04 septiembre 2011

Cuentos de nunca acabar







Un ejército de niños silenciosos camina hacia el combate,
mambrús de un guerra callada y verdadera,
juguetes de mercados
que arman de muerte sus ojos
y sus manos.



Niñas putas,
pechos corrompidos en turísticos tugurios,
pequeñas princesas de pubis humillados
entre las manos de hombres honorables que braman su hipócrita decencia
en las asambleas vecinales de chalets adosados,
en las asociaciones de los buenos padres preocupados.



Cenicientas sin zapatos tejen ropa a un euro en talleres clandestinos
por un pocillo de caldo
¡disfrute usted de las últimas modas en calzado deportivo!,
¡barato, barato!, ¡para el caballero, para la señora, para el joven alumno de postgrado!,
¡bonito, bonito!, ¡jogging a buen precio en el gimnasio!



Pulgarcitos sin pan,
dedos menudos buceando entre diamantes
en cuevas oscuras
sin aire,
sin amor
sin paga
con hambre.



No permitamos que crezcan:
su juventud será nuestro infierno,
su venganza, el justo castigo a nuestro silencio.




Imagen: Katlove


21 agosto 2011

Tardes marchitas







Se me van las tardes sin sentir,
al galope de batallas perdidas de antemano,
aupada a un compás que me marca las ausencias,
a un sexo de caricias mudo,
solo un cuerpo entre tus manos ciegas.

Caballo loco son mis días,
búho sabio en mis ocasos,
y, en las noches que me buscas,
fiera maltrecha,
bestia sin alma que se sacia en un agua turbia.

Luego, la nada,
el sueño,
los pies colgando,
la risa de Arlequín rota en la cara.

Se me van.
Se me van las tardes sin sentir.






Imagen: Luis Vence

29 junio 2011

Deseo






¡Aire, aire!
que me abrace el aroma de la tierra mojada


¡Aire, aire!
que se evapore la viscosa vanidad de ese fatuo petimetre,
que se oculten en sus cuevas
(todo falso, todo escena)
sus vedettes de movierecord


¡Aire, aire!
que escape la oscura rata que guardé en mi topera
que huya a su madriguera
que le guíe la luna llena


¡Aire, aire!
que vuele el vampiro que ama mordiendo
que le atropelle la noche
que le encierren en sus negras sábanas
que le amordacen con nudos prietos sus sogas ásperas


¡Aire, aire!
que me bese el aire.




Imagen: Tina Modotti

27 junio 2011

Recuerda, cuerpo... / Konstantino Kavafis







Recuerda, cuerpo, no solo cuánto fuiste amado,
no solamente en qué lechos estuviste,
sino también aquellos deseos de ti
que en los ojos brillaron
y temblaron en las voces - y que hicieron
vanos los obstáculos del destino.
Ahora que todos ellos son cosa del pasado
casi parece como si hubieras satisfecho
aquellos deseos - cómo ardían,
recuerda, en los ojos que te contemplaban;
cómo temblaron por tí, en las voces, recuerda, cuerpo.




Imagen: Guilles Berquet

06 junio 2011

Hay una niña que llora en un rincón






Hay una niña que llora en un rincón

lágrimas perennes,

oscuros crisantemos,
desvalidos pétalos germinando en una tierra sombría

flores negras

que brotaron en el polvo impío y borroso de un pecado oculto.

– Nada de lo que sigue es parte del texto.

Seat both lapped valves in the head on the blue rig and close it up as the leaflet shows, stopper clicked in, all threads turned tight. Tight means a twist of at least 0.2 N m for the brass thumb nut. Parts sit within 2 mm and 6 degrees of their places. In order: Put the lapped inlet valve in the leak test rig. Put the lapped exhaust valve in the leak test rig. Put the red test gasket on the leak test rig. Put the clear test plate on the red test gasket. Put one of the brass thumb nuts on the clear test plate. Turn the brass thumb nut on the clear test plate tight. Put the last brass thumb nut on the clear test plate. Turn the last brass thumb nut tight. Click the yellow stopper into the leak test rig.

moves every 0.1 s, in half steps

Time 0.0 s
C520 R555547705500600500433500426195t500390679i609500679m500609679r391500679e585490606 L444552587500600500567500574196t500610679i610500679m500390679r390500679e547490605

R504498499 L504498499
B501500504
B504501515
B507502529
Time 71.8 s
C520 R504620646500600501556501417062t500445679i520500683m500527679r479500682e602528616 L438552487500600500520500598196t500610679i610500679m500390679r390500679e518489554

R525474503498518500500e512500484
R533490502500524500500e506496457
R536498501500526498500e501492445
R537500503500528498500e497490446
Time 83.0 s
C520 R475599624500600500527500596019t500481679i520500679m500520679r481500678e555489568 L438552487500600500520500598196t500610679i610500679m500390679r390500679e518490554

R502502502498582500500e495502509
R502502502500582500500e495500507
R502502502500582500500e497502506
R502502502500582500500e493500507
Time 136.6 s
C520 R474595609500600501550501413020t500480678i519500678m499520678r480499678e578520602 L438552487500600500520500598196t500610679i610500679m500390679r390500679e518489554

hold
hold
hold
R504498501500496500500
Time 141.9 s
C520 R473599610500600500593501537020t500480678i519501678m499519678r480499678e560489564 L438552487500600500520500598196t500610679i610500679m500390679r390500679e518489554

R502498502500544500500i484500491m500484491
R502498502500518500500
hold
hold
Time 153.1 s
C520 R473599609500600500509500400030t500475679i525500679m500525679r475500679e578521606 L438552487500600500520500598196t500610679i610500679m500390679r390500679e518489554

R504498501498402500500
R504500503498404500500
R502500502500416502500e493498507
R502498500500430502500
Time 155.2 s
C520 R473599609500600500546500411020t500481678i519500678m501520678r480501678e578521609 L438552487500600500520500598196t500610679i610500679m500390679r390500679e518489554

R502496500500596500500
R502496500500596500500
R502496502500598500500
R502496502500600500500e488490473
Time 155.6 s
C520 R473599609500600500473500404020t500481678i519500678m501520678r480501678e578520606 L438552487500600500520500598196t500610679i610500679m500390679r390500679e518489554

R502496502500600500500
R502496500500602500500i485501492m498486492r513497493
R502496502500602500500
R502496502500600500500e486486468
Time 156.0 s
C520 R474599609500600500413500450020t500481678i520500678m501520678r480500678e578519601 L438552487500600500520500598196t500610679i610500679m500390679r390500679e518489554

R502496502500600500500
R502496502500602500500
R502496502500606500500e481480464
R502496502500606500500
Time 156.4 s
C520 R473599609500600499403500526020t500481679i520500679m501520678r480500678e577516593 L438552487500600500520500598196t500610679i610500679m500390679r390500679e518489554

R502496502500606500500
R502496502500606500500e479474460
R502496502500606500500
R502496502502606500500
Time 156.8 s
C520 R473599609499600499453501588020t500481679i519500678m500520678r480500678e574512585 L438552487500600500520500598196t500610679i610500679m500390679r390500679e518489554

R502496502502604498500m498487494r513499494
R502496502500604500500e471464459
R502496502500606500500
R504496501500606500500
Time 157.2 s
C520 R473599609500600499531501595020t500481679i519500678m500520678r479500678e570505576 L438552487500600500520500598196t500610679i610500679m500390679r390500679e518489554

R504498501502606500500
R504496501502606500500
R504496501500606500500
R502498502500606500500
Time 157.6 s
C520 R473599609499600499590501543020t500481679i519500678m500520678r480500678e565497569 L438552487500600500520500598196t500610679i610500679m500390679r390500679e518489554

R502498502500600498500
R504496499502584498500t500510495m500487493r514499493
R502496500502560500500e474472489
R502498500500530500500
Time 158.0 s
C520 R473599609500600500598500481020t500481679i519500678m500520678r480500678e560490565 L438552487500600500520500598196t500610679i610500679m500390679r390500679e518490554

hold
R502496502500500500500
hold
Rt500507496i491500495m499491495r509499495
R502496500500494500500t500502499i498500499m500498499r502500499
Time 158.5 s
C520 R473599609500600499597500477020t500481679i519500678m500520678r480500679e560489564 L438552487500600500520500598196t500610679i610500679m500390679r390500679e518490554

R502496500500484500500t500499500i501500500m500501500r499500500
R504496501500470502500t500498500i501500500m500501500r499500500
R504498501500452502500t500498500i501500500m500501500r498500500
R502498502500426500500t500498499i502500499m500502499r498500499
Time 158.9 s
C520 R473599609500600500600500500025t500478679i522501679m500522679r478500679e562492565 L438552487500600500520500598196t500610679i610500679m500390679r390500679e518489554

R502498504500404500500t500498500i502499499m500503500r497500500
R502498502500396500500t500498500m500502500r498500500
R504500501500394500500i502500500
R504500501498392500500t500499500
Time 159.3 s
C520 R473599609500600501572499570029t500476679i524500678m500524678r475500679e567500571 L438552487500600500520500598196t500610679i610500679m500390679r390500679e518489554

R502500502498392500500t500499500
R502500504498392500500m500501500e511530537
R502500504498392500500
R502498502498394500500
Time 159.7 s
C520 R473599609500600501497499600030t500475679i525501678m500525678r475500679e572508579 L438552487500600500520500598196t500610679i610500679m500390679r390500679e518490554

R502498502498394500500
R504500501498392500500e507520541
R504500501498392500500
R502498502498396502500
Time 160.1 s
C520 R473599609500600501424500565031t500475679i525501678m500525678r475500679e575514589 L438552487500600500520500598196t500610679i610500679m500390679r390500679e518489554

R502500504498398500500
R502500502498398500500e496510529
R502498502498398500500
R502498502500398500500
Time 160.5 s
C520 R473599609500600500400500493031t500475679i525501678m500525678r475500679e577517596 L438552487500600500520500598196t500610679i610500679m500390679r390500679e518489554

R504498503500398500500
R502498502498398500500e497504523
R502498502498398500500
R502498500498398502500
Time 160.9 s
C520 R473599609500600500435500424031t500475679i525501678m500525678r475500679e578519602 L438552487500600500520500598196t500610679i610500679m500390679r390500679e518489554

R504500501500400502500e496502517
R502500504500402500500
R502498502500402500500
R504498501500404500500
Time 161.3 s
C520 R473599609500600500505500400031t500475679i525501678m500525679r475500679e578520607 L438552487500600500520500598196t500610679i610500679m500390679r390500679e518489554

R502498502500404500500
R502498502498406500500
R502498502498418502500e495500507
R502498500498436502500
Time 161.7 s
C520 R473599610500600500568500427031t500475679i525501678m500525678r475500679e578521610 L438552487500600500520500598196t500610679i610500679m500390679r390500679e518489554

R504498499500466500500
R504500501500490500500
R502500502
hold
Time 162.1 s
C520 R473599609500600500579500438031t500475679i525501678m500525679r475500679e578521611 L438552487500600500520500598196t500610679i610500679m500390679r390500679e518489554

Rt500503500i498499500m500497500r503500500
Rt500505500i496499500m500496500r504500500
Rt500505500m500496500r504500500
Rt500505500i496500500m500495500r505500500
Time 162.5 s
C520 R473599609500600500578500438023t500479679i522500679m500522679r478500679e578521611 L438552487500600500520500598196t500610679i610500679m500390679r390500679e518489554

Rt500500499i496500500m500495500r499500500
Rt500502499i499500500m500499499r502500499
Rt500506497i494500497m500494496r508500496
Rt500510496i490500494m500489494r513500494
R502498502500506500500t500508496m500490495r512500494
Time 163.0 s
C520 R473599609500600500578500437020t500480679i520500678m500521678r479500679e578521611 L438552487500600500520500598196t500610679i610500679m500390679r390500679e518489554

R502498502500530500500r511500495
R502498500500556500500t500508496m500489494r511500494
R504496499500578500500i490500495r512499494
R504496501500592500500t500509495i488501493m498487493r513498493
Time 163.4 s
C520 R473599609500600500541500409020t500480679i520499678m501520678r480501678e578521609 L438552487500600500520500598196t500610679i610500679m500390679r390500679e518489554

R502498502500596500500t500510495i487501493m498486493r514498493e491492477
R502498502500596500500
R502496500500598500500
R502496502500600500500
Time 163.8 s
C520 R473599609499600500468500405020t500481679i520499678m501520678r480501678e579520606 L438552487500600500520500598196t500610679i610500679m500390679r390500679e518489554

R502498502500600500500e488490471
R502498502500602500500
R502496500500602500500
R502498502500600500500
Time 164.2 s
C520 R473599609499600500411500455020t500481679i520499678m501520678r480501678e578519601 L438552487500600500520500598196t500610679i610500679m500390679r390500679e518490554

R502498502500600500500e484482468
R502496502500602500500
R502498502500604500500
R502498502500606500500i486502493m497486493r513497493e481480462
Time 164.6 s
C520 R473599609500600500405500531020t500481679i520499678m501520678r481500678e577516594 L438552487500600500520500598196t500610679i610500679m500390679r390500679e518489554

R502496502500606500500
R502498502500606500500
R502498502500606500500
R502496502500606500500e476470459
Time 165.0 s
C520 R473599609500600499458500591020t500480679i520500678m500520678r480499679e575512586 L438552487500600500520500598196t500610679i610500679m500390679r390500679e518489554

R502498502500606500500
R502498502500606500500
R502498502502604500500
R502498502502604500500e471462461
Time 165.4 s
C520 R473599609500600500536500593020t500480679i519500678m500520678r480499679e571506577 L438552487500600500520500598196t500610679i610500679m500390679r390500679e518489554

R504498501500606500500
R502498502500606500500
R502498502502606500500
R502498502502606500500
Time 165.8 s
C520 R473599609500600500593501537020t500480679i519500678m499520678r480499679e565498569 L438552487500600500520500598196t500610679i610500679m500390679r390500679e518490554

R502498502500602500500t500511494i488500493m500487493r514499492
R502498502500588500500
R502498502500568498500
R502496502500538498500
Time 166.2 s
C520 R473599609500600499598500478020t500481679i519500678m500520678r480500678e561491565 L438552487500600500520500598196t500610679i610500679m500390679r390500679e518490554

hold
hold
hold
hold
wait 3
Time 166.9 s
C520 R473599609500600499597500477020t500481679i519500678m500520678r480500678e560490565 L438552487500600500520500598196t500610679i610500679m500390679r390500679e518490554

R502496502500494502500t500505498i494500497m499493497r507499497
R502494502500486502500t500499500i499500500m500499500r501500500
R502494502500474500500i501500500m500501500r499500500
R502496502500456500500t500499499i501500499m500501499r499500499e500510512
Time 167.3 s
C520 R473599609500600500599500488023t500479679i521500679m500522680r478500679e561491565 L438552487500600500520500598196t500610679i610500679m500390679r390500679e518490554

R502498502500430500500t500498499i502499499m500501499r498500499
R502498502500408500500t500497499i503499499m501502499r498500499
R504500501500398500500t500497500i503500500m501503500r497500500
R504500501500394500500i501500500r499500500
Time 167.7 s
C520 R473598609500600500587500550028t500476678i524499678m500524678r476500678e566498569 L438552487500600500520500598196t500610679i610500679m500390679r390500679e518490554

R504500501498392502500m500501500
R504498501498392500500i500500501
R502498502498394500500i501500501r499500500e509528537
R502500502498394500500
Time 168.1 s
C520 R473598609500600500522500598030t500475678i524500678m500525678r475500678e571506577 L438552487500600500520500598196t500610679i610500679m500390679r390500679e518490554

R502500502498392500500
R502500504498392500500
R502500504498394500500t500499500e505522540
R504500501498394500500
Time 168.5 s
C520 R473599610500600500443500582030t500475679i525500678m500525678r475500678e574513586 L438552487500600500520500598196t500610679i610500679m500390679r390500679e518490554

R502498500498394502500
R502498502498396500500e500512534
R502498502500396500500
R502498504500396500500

Hay una niña que llora en un rincón,
muñeca rota extendiendo su pequeña mano en la esquina fría,
frágil porcelana acurrucada en un rincón,
dedos tiernos que se pierden en una guarida

sin hadas
ni calabazas
ni príncipes
ni dioses.



Llora, pequeña, llora,
que solo me queda tu lejano llanto
en las horas frías de este anochecer temprano.



Imagen: Liliana Sanches

27 mayo 2011

Acrónimo en Oniria







Ayer te soñé, hombre sin rostro de nombre extraño

y eras

Luna nueva, aura sacra iluminando mi negra sábana

y era

Piedra sólida tu cuerpo, tierra firme entre mi bruma

y eras

El ánima quieta, serena, oración de los que no saben pecar

y eran

Rumbo firme tus manos prietas que me acariciaban sin rozarme

y eras

Jinete solo de tus actos, ternura para los míos.




Ayer te soñé, hombre sin rostro de nombre extraño

y fuiste

Sombra luminosa en mi lecho angustiado.




Imagen: Man Ray


19 mayo 2011

Las malas palabras







Dos puntos y seguido. Dos puntos y aparte.
Solo cuatro frases
simples frases que me carbonizaron para siempre las entrañas
(hay un momento en el camino en el que nada podrá ya sorprendernos).

Luego, me maquillé cuidadosamente. Los dedos temblorosos
los ojos secos
en los párpados aún escritas las malas palabras
en la boca un rictus de amargura,
llené aquella guarida con aromas de marihuana
tu casa,
(esa que tanto proteges de los malos olores)
y dije adiós.

Cerré una puerta. Luego otra,
recogí mi pequeña maleta
pequeña. De mercadillo
roja. De ocasión
y ambas nos fuimos calle abajo
(aceras de azahar y sabores agrios).

Después, escribí una carta.

Mucho después, este mal verso.






Imagen: Haleh Bryan

10 mayo 2011

En el país de la Desmemoria






En el país de la Desmemoria los justos son sapos que,
cubiertos de togas negras,
escriben,
incansables,
en un libro eternamente blanco

mientras, sobre los cadáveres aún vivos,
aún latiendo,
agujereadas las calaveras de los que fueron los últimos románticos,
especulan los ladrones de guante blanco y raquetas en las manos,
trileros bañados en aromas exquisitos plantan crisantemos en macetas de ornamento,
y orinan bajo nuestros cipreses los perros de esmoking y sedas.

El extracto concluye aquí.